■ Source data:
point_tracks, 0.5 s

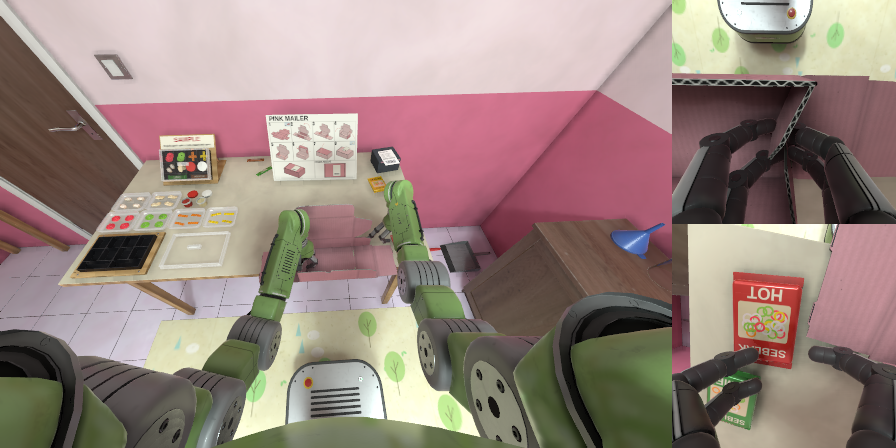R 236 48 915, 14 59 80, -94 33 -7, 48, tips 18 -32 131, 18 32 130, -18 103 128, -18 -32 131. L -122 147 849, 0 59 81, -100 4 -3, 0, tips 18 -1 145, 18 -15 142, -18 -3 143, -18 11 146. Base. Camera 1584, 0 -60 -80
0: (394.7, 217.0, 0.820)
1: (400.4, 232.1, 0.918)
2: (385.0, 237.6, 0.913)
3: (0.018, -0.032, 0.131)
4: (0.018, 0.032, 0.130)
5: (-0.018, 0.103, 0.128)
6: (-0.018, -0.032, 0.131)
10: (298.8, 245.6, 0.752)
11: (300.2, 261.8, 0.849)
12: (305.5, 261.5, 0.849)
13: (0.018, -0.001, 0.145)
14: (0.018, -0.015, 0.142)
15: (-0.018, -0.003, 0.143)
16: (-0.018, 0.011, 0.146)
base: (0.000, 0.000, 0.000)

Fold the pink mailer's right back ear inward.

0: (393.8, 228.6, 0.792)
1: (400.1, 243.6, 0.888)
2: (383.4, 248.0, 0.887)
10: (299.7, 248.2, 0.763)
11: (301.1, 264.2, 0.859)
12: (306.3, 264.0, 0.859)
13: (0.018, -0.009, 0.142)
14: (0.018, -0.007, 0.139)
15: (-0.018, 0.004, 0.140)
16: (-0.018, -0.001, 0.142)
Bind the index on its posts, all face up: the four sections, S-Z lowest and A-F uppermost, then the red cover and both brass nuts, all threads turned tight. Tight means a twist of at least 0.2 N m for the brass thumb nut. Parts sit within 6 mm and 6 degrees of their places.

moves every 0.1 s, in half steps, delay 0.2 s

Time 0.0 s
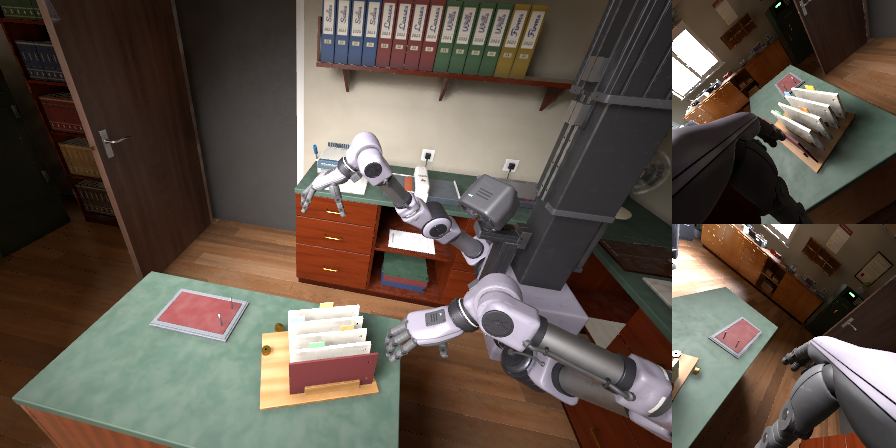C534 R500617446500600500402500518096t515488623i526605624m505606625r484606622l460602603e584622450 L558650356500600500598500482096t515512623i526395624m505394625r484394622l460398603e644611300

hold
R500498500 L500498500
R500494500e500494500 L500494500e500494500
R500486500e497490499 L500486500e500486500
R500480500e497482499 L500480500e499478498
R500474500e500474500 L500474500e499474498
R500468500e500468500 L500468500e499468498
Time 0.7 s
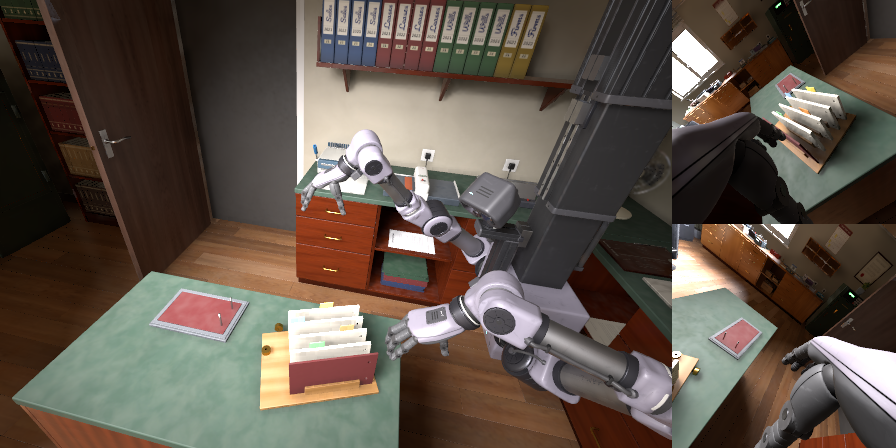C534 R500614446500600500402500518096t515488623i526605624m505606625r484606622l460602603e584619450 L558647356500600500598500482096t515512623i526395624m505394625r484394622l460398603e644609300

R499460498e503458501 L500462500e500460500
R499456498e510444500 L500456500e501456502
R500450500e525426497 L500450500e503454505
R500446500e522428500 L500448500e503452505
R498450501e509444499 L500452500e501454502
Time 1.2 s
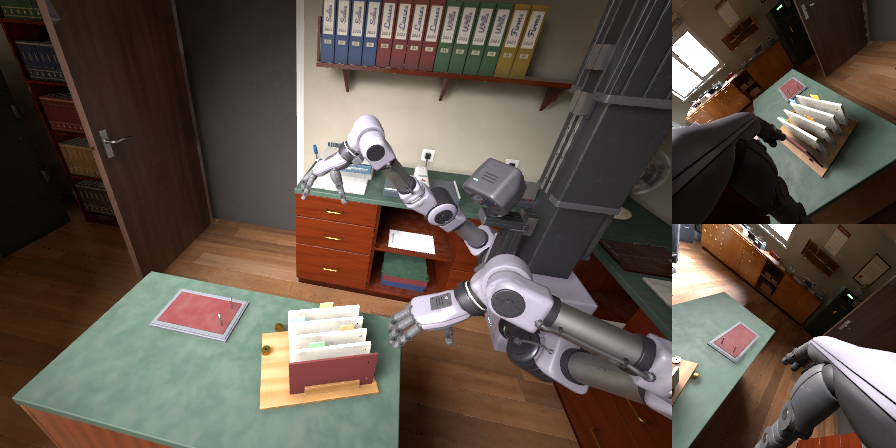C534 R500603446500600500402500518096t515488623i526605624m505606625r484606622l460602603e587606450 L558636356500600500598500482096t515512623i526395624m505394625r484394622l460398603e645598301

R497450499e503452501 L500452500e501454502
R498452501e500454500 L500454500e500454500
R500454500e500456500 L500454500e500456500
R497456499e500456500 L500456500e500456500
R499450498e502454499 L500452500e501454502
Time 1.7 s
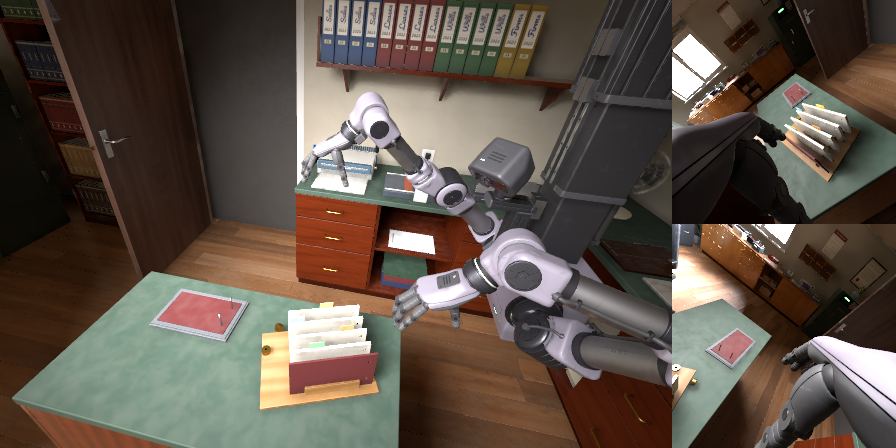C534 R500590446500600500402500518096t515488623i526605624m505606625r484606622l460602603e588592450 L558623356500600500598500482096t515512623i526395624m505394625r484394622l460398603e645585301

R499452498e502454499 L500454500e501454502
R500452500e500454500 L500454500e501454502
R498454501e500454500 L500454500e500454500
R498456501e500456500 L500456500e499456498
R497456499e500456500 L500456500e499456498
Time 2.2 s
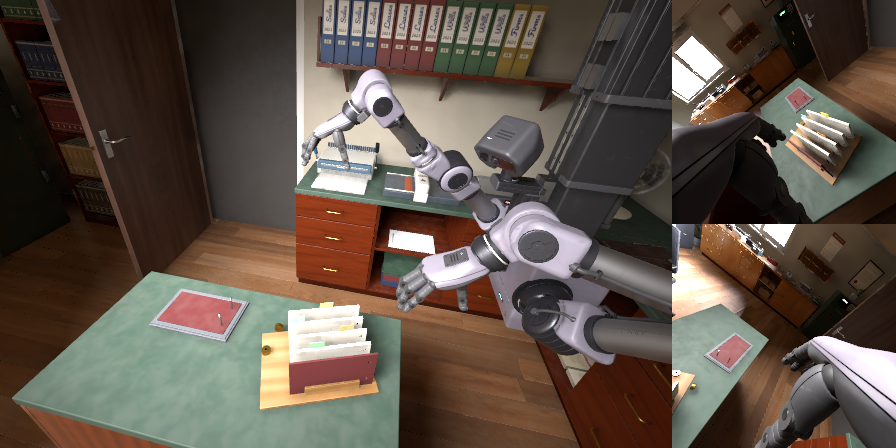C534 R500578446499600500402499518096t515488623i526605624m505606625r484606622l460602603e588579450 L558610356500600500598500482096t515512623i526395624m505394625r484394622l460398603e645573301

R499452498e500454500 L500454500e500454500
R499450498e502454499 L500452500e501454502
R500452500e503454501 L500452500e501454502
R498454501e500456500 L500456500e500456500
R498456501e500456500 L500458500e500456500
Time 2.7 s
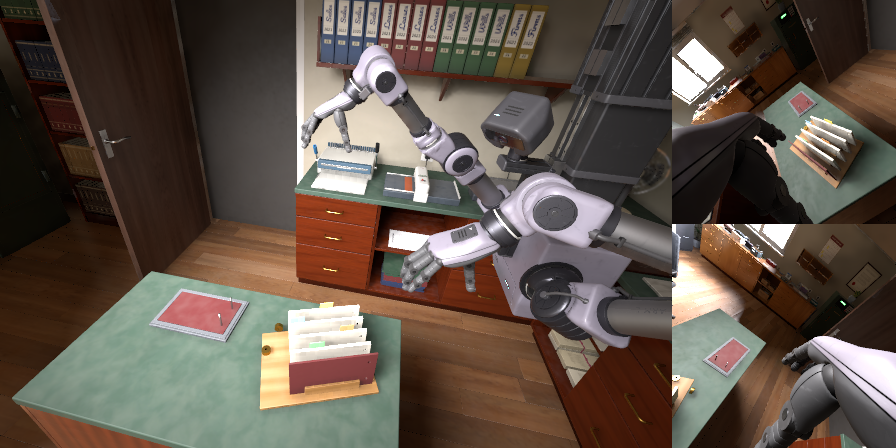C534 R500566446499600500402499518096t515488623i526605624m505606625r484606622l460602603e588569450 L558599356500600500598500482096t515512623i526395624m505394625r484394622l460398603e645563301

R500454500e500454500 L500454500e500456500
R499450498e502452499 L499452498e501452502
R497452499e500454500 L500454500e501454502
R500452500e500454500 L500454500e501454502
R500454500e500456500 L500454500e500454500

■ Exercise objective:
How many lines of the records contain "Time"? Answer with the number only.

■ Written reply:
6